風鳥もすぐ隣に腰を下ろし、顔を覗き込んできた。
何故かじぃっと見つめて彼の頬はぽっと赤く染まる。
「ちっ、虚無僧笠でも持って来るんだった。全然隠れてねえ……不味いな」
「へ? なにが? って草履!」
――なんで仕舞っちゃうのよ……。
土間にある草履が風鳥の懐に仕舞われ、家光は首を傾げる。
草履がなければ外を歩けないのだが?
「今のあんたを歩かせるわけにはいかない」
「えぇ? なんでぇ?(確かに身体は怠いけど歩けない程じゃ……)」
「なんでも」
「……えぇ……? 意味わかんない……ふふっ」
「あぁ、くそっ、可愛過ぎる……」
にへらと微苦笑する家光を前に風鳥は口を手で覆い眉を顰めた。
悶絶とでもいうのだろうか、何かを堪えるように家光から目を逸らせて肩を震わせる。
「かっ、可愛いってなに? 今日なんでそんなに褒めちゃうわけ?」
一体どうしてしまったというのか。
今日の風鳥はやっぱりどこか変だ。
――こそばゆい……。
この一週間、満に褒められ続けちょっぴり自己肯定感の上がった家光は“可愛い”という言葉に恥ずかしさを覚えつつも照れに照れた。
「……っ、すまない、家光。
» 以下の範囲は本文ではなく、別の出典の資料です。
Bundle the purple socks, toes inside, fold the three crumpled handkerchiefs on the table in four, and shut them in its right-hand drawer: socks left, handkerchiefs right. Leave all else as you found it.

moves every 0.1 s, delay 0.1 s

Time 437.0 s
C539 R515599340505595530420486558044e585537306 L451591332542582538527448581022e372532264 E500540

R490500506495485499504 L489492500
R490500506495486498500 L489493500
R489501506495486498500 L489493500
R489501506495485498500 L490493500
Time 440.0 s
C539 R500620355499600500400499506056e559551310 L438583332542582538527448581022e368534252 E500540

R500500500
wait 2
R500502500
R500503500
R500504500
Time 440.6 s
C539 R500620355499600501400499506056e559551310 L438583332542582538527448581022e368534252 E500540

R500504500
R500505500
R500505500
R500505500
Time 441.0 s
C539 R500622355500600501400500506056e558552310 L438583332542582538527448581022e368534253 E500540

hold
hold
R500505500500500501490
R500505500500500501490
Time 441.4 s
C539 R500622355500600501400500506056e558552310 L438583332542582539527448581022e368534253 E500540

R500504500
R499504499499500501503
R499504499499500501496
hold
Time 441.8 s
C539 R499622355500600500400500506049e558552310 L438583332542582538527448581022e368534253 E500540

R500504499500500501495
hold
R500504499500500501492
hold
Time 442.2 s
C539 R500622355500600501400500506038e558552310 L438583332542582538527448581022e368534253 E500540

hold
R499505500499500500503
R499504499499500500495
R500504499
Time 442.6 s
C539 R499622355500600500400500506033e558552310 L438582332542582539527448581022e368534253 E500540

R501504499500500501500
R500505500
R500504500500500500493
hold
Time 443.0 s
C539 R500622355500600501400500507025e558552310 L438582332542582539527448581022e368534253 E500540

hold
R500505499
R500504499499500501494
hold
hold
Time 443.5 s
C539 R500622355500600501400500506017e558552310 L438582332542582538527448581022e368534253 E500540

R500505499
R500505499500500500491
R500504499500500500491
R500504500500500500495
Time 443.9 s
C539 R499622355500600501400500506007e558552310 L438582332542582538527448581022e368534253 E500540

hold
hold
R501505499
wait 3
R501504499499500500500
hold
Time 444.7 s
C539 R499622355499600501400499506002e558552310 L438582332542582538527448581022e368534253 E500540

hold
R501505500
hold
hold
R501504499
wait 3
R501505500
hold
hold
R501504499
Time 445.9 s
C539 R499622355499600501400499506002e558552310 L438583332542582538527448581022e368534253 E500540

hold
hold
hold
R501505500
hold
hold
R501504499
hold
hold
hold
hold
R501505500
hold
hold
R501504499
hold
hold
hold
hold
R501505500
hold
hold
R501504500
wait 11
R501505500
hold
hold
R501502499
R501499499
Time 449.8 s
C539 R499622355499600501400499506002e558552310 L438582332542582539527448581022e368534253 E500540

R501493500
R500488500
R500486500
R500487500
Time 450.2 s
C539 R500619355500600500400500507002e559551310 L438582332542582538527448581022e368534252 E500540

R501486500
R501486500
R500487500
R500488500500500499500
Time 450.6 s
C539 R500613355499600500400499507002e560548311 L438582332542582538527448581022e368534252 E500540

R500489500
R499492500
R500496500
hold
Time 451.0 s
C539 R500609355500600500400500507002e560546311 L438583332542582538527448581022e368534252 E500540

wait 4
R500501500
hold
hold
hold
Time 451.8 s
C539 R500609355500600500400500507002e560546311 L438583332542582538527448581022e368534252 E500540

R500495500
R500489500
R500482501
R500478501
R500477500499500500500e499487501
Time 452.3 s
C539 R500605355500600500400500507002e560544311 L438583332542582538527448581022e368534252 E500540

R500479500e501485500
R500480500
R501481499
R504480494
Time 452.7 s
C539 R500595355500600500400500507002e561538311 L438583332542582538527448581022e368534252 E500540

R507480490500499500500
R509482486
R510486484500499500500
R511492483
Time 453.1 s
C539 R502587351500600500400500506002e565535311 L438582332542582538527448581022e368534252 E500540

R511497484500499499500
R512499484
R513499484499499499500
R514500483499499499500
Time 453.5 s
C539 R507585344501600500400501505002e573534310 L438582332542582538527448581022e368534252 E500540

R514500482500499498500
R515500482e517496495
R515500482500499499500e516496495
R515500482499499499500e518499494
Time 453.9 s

もう限界だから出るぞ」
「え? ちょっ、わぁっ!?」
ふぅーっと深い息を吐いて、風鳥は家光を抱き上げ肩に担ぐ。
そうして障子戸を開くと外に出て、屋根の上へと跳躍した。
「う、わっ……!」
突然の浮遊感に家光は怖くなって目を閉じる。
僅かに身体を震わせながら風鳥の着物にしっかり掴まった。
「しっかり掴まってろよ」
「掴まってるよ!」
「いい子だ!」
まだ目を開けられないが、風を切る音と肩より伝わる振動から風鳥が屋根の上を走っているのはわかる。
目を開けられるようになる頃には長屋の木戸を過ぎていて、家光はふと口を開いた。
「……ありがとう」
色々と世話になったのに文吉にお礼もお別れも言えなかった。
せめてもと、祈りを込めて遠ざかる長屋の木戸に向けて目礼する。
――みちるさんも、ありがとう……。
落ち着いたらあなたの足取りを辿るから、と家光は幸せな一週間を目蓋を閉じて思い出していく。
同じ褥で目を覚まし、同じ褥で就寝する。
一緒に調理をし、一緒に食事をした。
共に洗い物をし、共に洗濯もした。
デートだってしたし、贈り物も貰った。
初めては痛かったが、満たされた。
……どの満を思い出しても胸が疼いた。
本当に幸せだった。
もう過去形になってしまったけれど。
「……みちるさん、……さようなら」
風鳥に運ばれる間、二人で過ごした近所ではどこにでも彼の姿を思い出してしまいそうで、家光は顔を伏せたまま流れゆく景色は見なかった。